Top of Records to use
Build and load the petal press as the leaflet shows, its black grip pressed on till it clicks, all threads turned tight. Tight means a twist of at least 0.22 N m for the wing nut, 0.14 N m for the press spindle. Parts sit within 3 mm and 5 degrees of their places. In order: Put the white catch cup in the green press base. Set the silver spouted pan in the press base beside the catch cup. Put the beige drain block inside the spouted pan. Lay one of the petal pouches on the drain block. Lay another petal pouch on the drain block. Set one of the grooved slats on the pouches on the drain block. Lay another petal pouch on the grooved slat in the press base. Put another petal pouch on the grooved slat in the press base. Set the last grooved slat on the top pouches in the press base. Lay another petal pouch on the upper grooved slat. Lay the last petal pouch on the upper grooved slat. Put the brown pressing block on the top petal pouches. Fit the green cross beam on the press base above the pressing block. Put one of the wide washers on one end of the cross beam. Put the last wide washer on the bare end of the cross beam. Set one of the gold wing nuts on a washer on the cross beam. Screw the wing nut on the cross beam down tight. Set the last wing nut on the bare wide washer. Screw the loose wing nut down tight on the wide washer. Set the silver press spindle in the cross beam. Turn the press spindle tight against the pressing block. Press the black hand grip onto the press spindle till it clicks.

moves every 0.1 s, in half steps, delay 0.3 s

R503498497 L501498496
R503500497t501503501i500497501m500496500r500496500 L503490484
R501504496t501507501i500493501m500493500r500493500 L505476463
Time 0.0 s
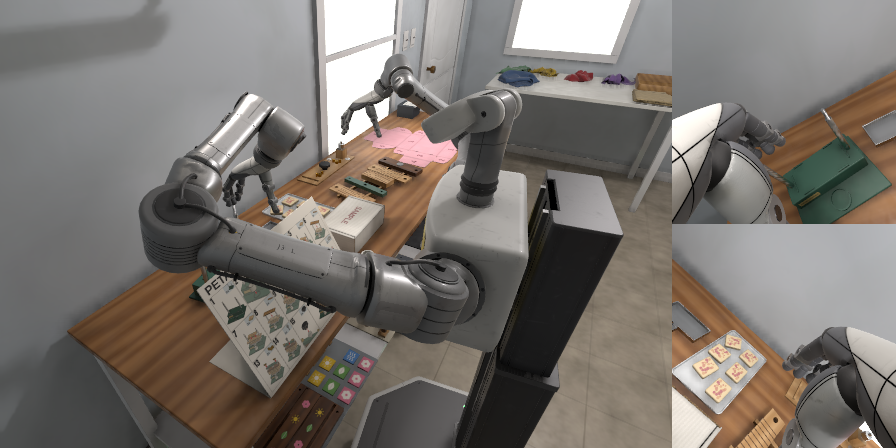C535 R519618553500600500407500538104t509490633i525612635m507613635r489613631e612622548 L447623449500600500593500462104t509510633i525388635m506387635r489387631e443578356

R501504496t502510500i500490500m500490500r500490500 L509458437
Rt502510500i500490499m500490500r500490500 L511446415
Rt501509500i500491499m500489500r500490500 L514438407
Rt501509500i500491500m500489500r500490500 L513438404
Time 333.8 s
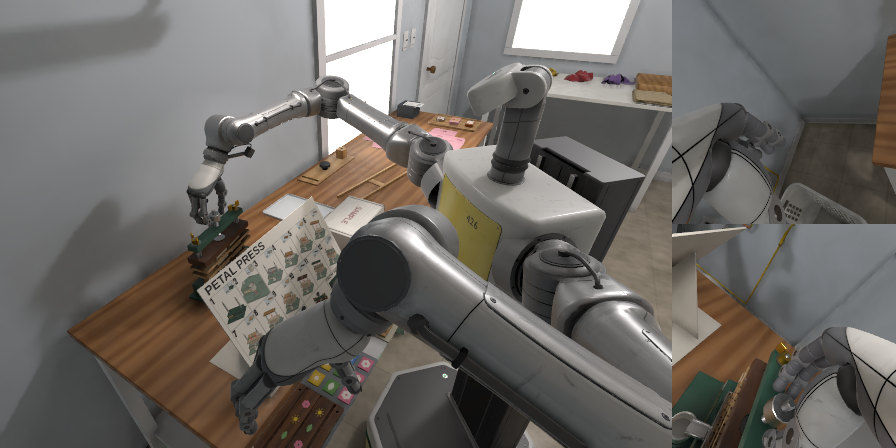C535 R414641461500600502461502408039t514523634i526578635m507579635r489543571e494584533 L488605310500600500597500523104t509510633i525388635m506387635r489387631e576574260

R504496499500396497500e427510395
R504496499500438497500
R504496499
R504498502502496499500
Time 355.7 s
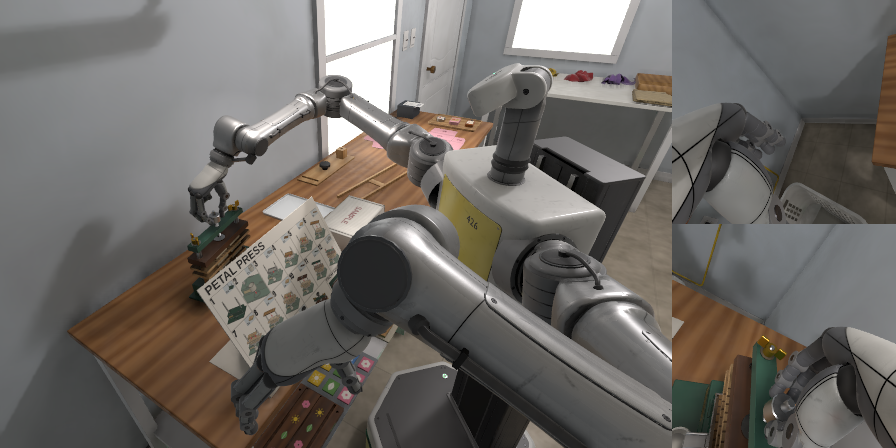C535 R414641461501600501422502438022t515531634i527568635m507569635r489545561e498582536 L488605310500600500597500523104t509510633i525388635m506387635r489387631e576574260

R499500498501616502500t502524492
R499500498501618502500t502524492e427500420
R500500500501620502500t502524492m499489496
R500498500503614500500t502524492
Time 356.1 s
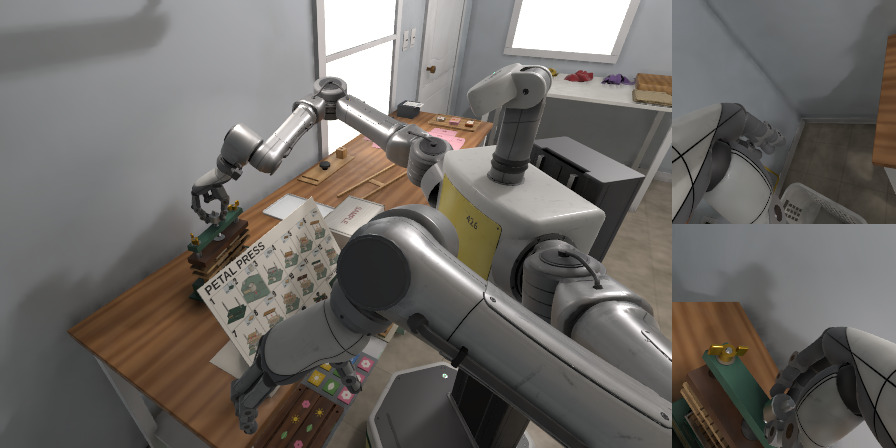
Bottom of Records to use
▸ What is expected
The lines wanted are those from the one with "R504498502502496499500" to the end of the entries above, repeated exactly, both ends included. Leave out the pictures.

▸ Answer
R504498502502496499500
Time 355.7 s
C535 R414641461501600501422502438022t515531634i527568635m507569635r489545561e498582536 L488605310500600500597500523104t509510633i525388635m506387635r489387631e576574260

R499500498501616502500t502524492
R499500498501618502500t502524492e427500420
R500500500501620502500t502524492m499489496
R500498500503614500500t502524492
Time 356.1 s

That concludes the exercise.